In a clinical trial, the antibody-drug conjugate trastuzumab deruxtecan showed promising results in patients with advanced stomach cancer or cancer of the gastroesophageal junction (the area where the stomach meets the esophagus). As part of this landmark work, Peter Enzinger, MD, is participating in a phase II trial testing the conjugate in patients with HER2-positive stomach cancer that cannot be surgically removed or has metastasized.

Dana-Farber researchers have discovered that a subset of stomach and esophageal cancers harbor extra copies of the KRAS gene. Follow-up studies showed a combination of drugs inhibiting the SHP2 and MEK proteins works against such tumors. Based on these findings, Kimmie Ng, MD, MPH, is leading a multi-institutional phase I clinical trial testing SHP2 inhibition in patients with KRAS-amplified tumors, including gastric and esophageal cancers.

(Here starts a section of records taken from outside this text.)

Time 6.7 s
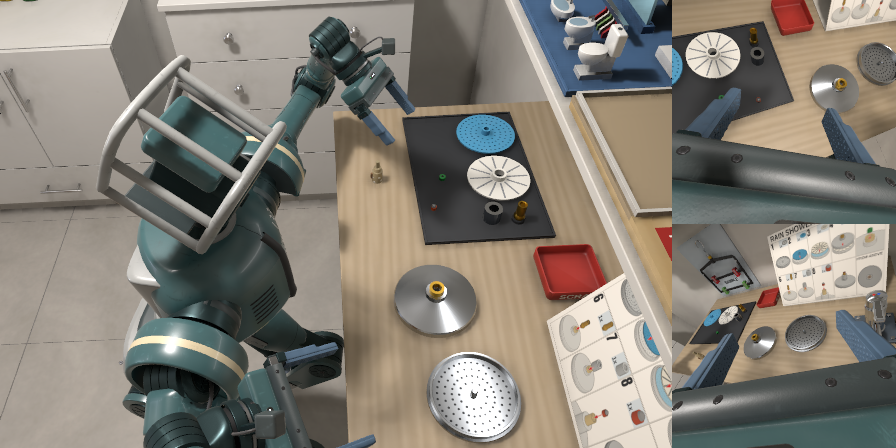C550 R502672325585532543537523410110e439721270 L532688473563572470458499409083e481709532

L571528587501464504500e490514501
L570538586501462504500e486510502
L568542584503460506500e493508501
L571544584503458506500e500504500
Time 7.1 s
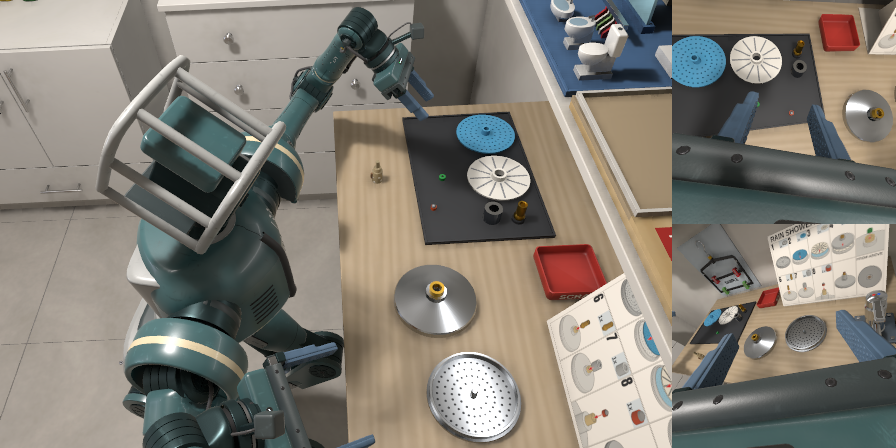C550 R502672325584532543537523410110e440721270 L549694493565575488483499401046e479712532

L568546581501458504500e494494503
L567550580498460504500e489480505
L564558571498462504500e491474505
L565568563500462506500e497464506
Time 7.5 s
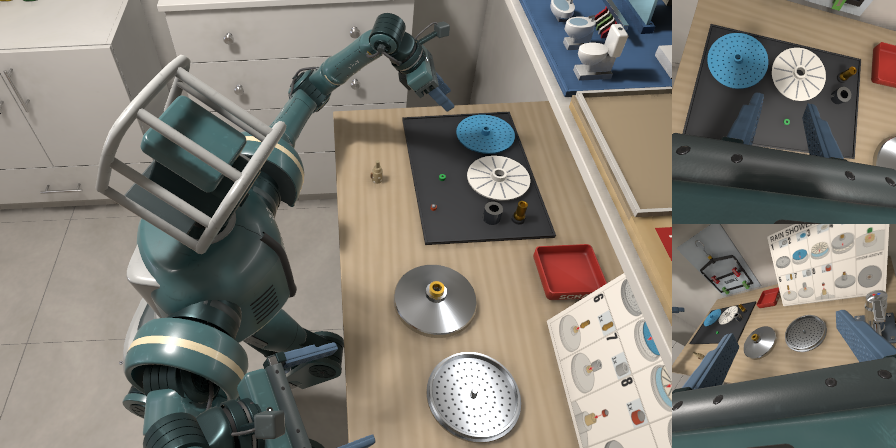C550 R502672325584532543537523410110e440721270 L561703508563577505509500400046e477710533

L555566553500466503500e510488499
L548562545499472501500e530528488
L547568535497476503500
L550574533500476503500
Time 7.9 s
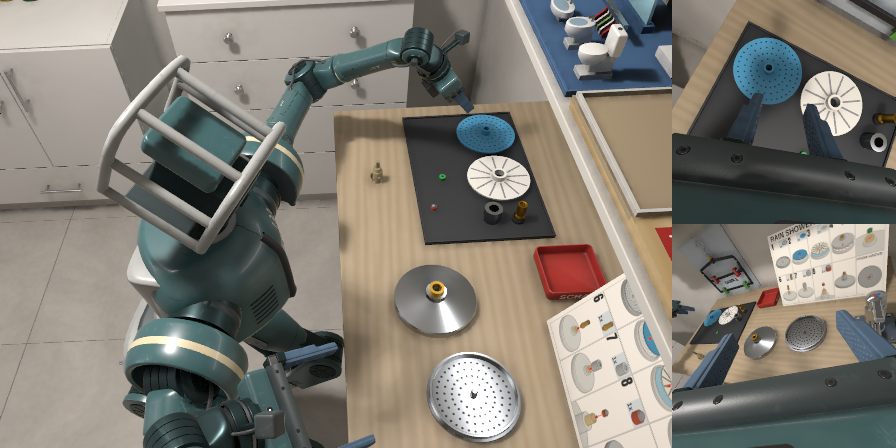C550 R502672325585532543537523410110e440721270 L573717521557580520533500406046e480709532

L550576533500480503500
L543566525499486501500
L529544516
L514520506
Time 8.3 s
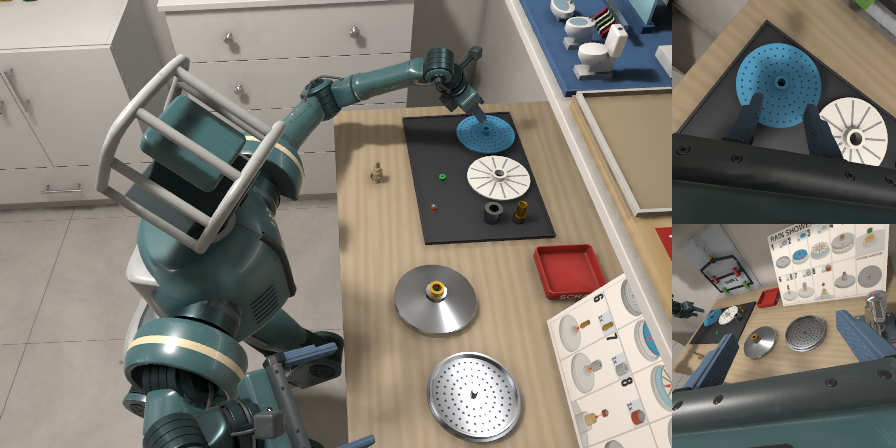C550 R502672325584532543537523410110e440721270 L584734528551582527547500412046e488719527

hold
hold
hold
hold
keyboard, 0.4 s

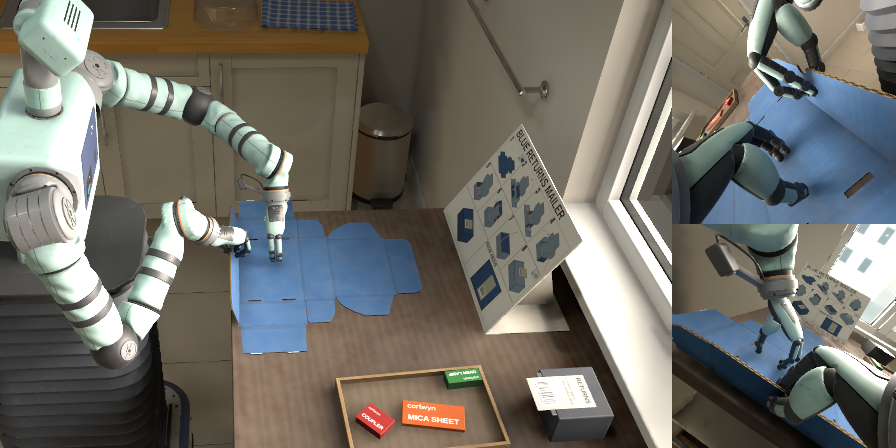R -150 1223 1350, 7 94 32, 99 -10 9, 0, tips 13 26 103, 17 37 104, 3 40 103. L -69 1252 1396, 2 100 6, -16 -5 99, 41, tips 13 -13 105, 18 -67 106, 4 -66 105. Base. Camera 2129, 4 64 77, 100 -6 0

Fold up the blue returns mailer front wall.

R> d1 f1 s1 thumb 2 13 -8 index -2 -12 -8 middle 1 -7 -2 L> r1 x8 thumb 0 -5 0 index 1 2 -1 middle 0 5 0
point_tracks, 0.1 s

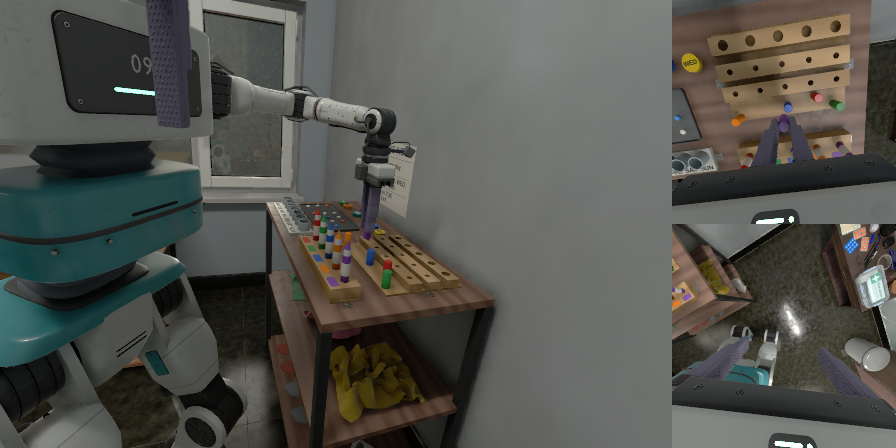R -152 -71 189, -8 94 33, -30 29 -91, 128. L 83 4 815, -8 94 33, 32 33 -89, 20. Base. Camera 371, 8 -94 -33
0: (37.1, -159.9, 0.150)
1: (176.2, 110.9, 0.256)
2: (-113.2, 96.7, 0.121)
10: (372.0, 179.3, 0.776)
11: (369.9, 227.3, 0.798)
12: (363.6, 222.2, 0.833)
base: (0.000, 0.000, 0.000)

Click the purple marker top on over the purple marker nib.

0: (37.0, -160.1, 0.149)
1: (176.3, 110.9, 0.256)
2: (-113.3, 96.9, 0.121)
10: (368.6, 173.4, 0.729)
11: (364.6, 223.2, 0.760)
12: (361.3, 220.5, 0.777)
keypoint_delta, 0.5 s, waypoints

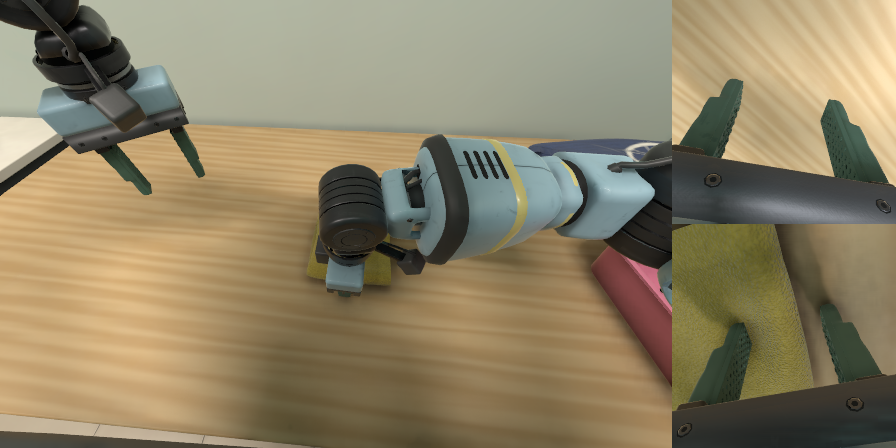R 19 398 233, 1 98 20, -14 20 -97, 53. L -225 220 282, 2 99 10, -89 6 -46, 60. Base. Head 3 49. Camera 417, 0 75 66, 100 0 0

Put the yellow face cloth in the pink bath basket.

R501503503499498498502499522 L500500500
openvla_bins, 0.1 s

A phase III clinical trial is comparing a combination of the drugs zolbetuximab and chemotherapy to chemotherapy plus a placebo in patients with a genetic subtype of stomach or gastroesophageal cancer that has spread or isn’t treatable with surgery.

About the Medical Reviewer

Dr. Enzinger received his college and medical degrees from Brown University in Providence, RI. He completed his Internal Medicine residency at the University of Rochester and his Medical Oncology and Hematology fellowship at Memorial Sloan-Kettering Cancer Center (Cornell University) in New York City. Additionally, he served as a Fogarty Fellow (Experimental Cell Biology) at Hospital St. Louis and the Universite Paris VII. He is board-certified in both Internal Medicine and Medical Oncology.